Amid a vast array of recordings of Mozart’s lavish Gran Partita, performances on 18th-century instruments are still comparatively rare. Which makes this superb new version from one of Europe’s finest period bands all the more welcome. While the Berliners rival all comers in technical finesse, their sonorities are more tangily differentiated than in comparable modern-instrument performances. There’s a more palpable contrast, for instance, between liquid clarinets and husky basset-horns in, say, the first Trio of the first Minuet. Oboes have a more acidic edge, bassoons are deliciously ‘puffy’, and the valveless horns lend a pleasurable raucousness to the first movement’s home straight and the bucolic revels of the finale.
The Berlin players choose convincing, ‘central’ tempos, and reveal a sharp ear for balance and inner detail, not least in their weighting and shaping of the accompanying figures in the sublime Adagio. Dynamic contrasts, embracing a true pianissimo, are scrupulously observed. With the less smoothly blended period instruments, Mozart’s bittersweet dissonances, here and elsewhere, register that much more acutely.

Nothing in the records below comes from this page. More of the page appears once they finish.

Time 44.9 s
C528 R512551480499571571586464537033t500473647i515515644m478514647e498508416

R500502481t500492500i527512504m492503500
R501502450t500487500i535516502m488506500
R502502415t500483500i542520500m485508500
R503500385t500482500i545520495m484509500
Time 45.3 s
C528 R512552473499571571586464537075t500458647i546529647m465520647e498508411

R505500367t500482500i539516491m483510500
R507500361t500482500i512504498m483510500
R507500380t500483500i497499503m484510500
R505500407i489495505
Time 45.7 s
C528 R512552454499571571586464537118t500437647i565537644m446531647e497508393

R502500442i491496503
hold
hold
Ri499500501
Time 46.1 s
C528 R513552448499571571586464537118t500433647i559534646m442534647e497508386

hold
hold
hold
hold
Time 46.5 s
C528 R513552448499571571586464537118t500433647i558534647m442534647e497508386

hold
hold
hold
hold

The Berliners are also poets of their instruments. Among many felicities I’d cite clarinettist Markus Springer’s lovely fluid phrasing of his solos in the slow introduction and his eloquent, quasi-operatic duetting with Xenia Löffler’s oboe in Var 5 of the sixth movement. The two dance movements, each one a showcase for colour contrasts, are delectably characterised, from the mingled agitation and melancholy of the first Minuet’s G minor Trio (enhanced by the ‘buzz’ of the period bassoon) to the sublimated beer-garden music of the second Minuet’s ‘oompahing’ Trio. One small gripe: I wish the players had been less shy over ornamentation, especially in the theme and variations. Springer’s cheekily whooping embellishments in Var 2 reminded me of what I was missing elsewhere.
The first of Mozart’s great wind serenades, K375, performed here in in its revised Octet version, can too easily be overshadowed by the Gran Partita and the C minor Serenade, K388. But as the Akademie players remind us, this E flat Serenade, composed, as Mozart told his father, ‘rather carefully’, yields nothing to its companions in inventiveness and expressive reach.

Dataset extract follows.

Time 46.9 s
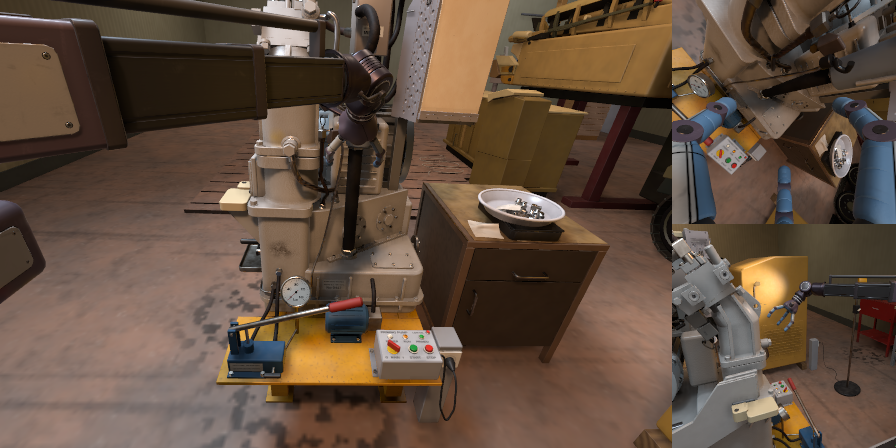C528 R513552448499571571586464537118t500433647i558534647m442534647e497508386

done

From the opening, where oboe and clarinet lean gracefully into their dissonant suspensions, to the finale’s folkfest, burbling bassoons to the fore, this is another delightful performance. Again, the players imaginatively exploit the more acerbic sound world of their instruments. Accents sting more than in most modern-instrument performances; and those unkempt valveless horns, with their pungent contrast between stopped and unstopped notes, are always ready to roughen things up. There is wit and ebullience to spare here, yet also a keen feeling for the maestoso breadth of the first movement and the rapt tenderness of the Adagio, first cousin to the famous Adagio of the Gran Partita. In both works the Berliners can stand alongside the finest performances in the catalogue, including the identical coupling from their counterparts from the Berlin Philharmonic (EMI, 5/06). For those wanting the music played on the kinds of instruments that Mozart himself knew, this beautifully recorded new version sweeps the field.